Having worked at a company with very nice people and no fire to actually get things done (just platitudes), it can be just as bad of an environment if your goal is to succeed. Often times people come in to "play work" and achieve only a fraction of what's possible.
Fire and courtesy are hardly incompatible. But it's more than twice as hard to achieve both as to manage one or the other.
It's also a question of circumstance. Right now, for example, I'm working to mitigate, and eventually to resolve, a morale crisis on my team, which exists for good and cogent reasons that don't merit discussion here. Now is not the time for fire - and fire alone in any case works only when the vision is so powerful that smart, capable people will tolerate being driven painfully hard to achieve it. Without offering something to make that worthwhile, fire can't drive them onward - it can only drive them away.
Fire is not always the solution to any problem of course, but a lack of being results driven can make for large morale problems in itself - especially in engineering where you can keep working on one insignificant detail or another in perpetuity. I've spent months constantly asking for business goals to be set so we can meet them and being told to hang tight. I've left those companies because the environment becomes quite toxic over time, with the "true believers" believing that everything is going swimmingly because they don't have any pressure put on them, and the ones looking to accomplish things spinning their wheels fiercely in the mud.

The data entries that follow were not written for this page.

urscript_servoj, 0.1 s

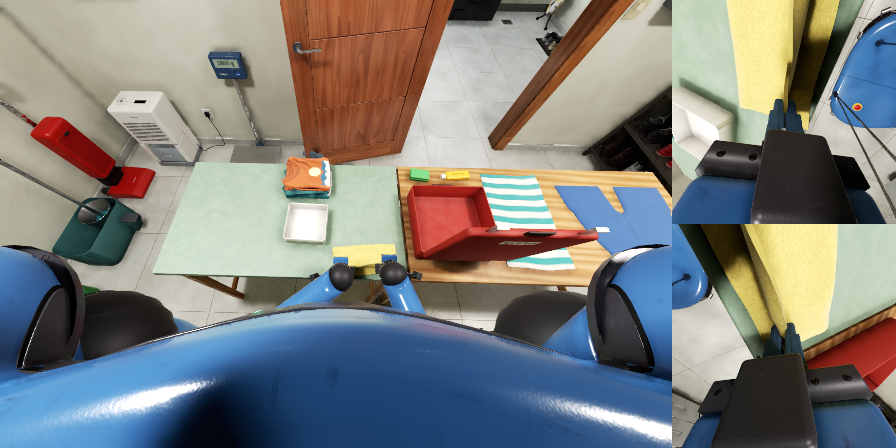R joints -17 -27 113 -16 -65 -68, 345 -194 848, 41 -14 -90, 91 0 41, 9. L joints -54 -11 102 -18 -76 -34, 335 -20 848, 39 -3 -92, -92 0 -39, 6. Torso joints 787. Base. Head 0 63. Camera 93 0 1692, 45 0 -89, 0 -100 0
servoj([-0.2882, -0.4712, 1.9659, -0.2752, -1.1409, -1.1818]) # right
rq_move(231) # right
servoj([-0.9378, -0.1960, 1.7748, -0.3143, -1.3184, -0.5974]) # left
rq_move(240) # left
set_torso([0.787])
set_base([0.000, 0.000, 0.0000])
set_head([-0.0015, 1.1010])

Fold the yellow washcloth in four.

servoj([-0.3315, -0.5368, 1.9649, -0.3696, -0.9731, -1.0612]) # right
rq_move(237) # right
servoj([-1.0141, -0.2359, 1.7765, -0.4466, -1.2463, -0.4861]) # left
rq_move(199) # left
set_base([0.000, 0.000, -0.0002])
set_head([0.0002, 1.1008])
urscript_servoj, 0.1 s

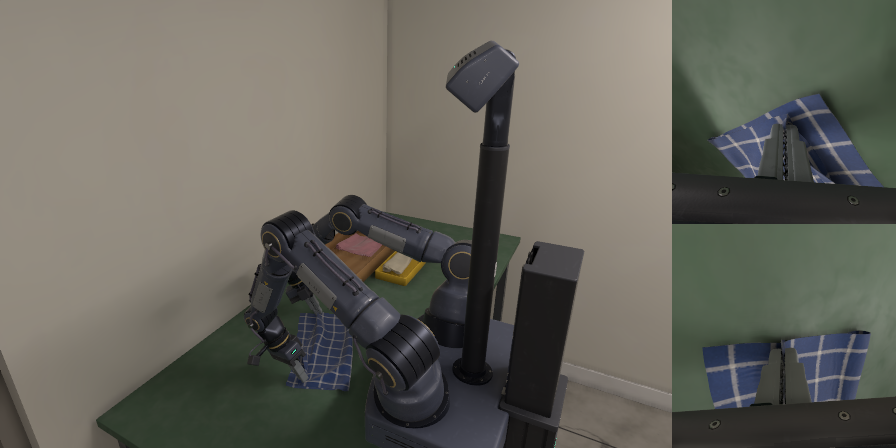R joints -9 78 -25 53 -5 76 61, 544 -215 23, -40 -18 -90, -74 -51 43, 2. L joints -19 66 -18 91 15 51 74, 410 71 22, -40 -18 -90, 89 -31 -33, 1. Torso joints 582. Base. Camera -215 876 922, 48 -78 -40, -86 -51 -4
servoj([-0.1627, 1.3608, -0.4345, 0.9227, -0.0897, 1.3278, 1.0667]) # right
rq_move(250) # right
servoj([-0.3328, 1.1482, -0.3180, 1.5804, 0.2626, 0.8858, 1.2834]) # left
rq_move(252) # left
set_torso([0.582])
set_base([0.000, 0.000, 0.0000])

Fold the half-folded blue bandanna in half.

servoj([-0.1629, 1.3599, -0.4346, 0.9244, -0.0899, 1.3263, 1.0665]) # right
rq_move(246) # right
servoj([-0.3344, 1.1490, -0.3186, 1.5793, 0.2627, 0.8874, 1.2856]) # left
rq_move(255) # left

In any case, I'm not trying to argue with you, and I hope I don't come across as if I were. It's just that I feel like there's a strong reaction in this thread to a bias, whether perceived or actual, on the part of the article author and in the direction of courtesy. So my purpose here is to sound a cautionary note, and attempt to keep visible in the discussion what I regard to be the nuance of the matter.
Especially since a lot of engineers default to brusqueness, which I totally understand while finding often counterproductive. It can work in a collegial setting, among secure peers who share mutual respect, but in any other context it just looks like asshole behavior - and that is exactly what it is.

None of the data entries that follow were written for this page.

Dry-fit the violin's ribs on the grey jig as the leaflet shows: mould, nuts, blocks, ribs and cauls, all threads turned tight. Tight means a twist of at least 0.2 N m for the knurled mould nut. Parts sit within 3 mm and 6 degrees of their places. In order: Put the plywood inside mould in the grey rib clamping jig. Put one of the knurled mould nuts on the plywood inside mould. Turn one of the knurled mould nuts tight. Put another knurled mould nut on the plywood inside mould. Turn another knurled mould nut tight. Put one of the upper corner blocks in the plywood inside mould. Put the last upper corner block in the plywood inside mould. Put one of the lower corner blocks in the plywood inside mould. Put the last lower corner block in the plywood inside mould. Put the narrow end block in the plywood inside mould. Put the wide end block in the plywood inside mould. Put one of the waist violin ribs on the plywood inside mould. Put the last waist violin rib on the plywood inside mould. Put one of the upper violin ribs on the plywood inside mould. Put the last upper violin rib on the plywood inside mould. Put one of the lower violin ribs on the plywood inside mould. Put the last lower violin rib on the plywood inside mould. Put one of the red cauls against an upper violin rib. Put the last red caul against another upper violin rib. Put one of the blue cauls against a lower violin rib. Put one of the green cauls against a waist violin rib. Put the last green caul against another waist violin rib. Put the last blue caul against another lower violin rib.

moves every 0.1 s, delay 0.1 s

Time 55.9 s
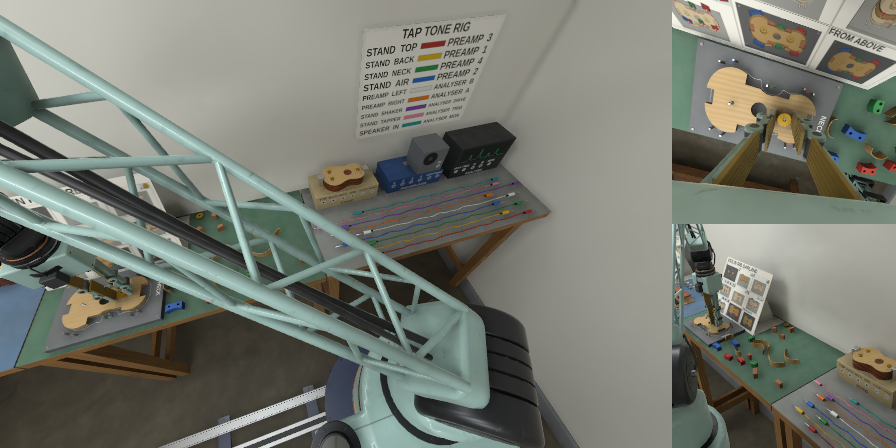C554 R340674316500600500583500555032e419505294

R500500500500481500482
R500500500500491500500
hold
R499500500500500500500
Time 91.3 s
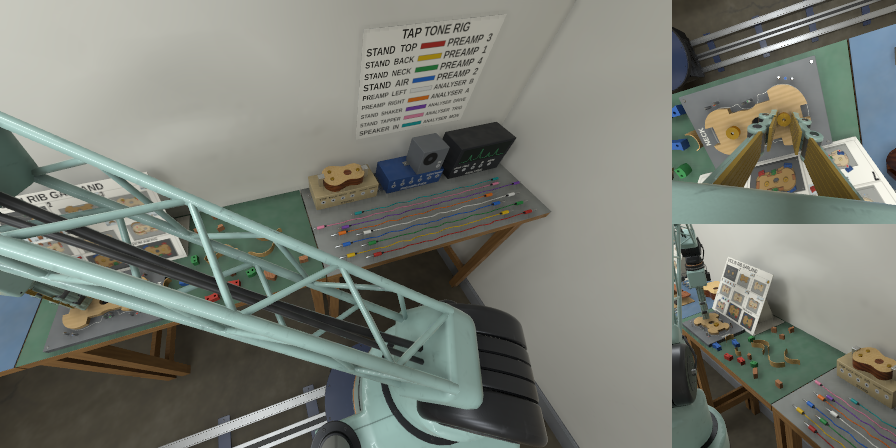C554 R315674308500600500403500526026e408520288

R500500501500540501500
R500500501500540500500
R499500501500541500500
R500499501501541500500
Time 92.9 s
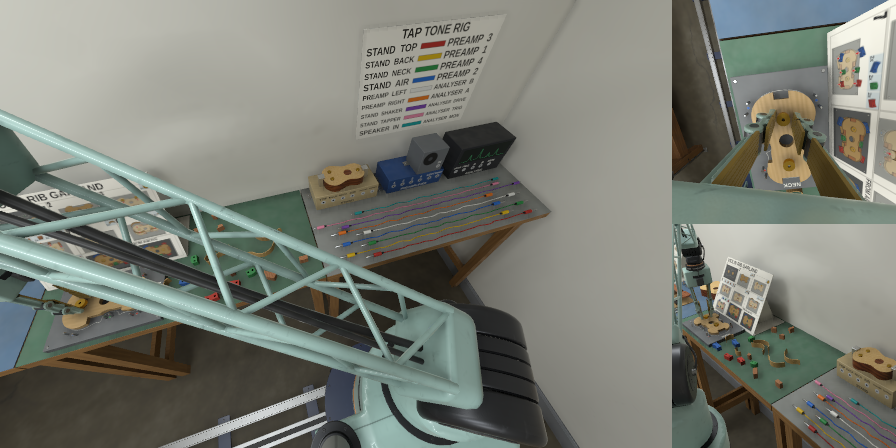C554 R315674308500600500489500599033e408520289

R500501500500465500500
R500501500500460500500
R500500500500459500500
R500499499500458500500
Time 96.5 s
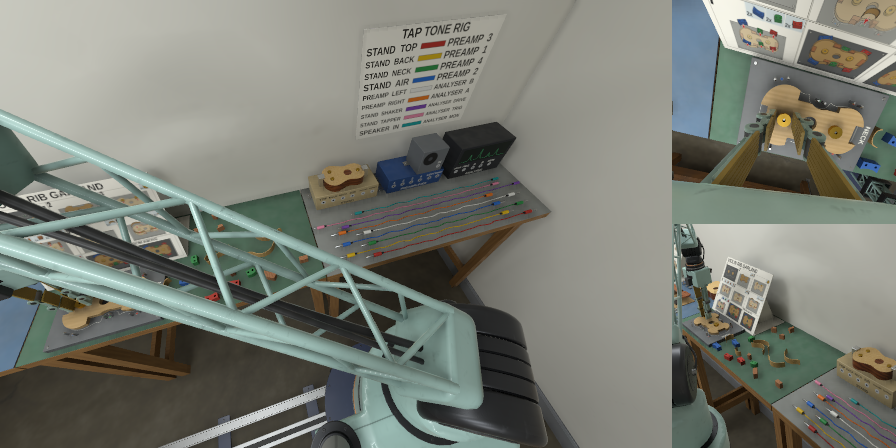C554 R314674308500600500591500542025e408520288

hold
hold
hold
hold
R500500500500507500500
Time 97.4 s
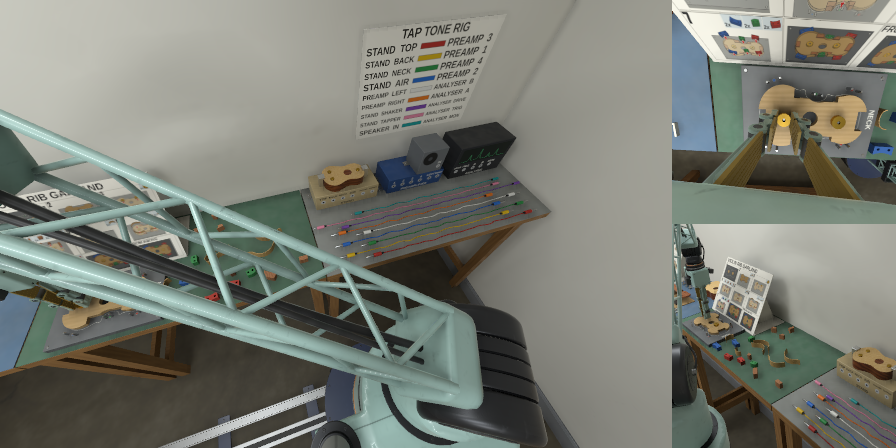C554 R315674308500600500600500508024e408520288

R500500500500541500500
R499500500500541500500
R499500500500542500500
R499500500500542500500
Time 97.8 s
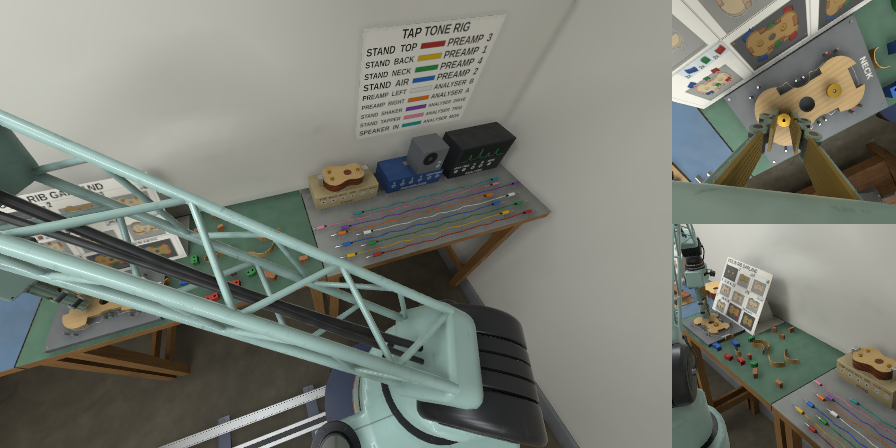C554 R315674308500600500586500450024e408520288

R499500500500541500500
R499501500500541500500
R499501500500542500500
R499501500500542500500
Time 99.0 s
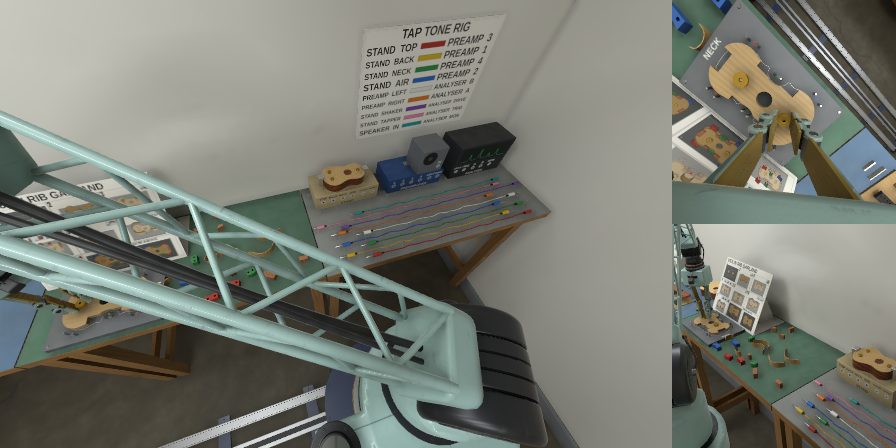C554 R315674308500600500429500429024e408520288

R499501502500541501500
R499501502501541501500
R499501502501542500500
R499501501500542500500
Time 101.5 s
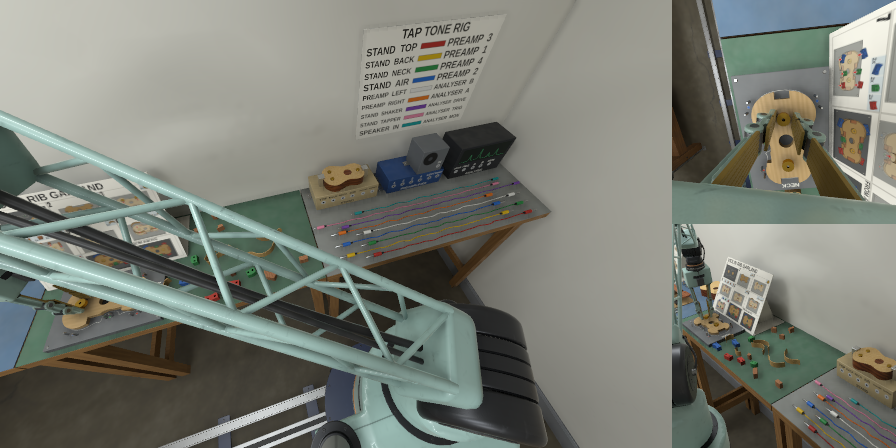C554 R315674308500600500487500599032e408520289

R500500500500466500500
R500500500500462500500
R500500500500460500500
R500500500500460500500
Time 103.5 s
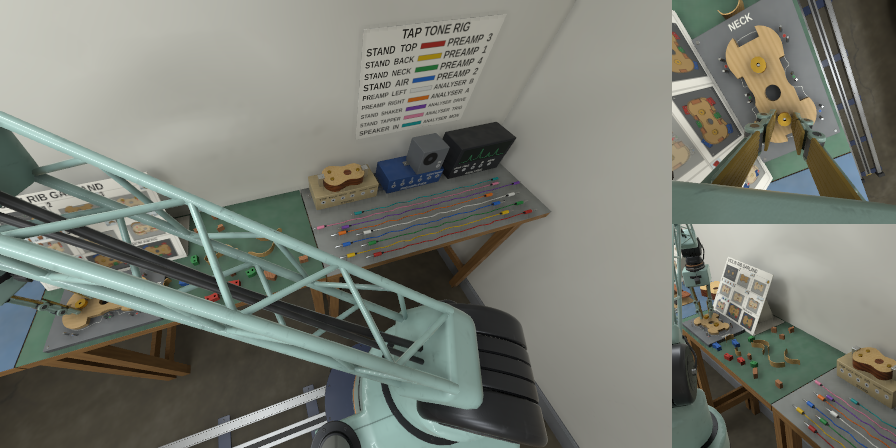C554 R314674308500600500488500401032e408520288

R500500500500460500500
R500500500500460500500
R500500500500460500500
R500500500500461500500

To understand one's audience, and adjust one's persuasive style to suit, is a fundamental aspect of rhetoric, and given the ubiquity of office politics and the necessity thereof - a topic meriting its own essay, which I will not write on a phone - such understanding and adjustment is important to professional success, as well. I think that's something it is easy for us to overlook, because computers only need to be told and then sworn at, not persuaded.
Also, all else equal, it's both more ethically sound and more useful not to act like an asshole. Leaving a trail of hurt feelings behind you is no way to go through life. Sure, we might excuse it in someone with a vision on par with that of Steve Jobs. But no one here is on par with Steve Jobs.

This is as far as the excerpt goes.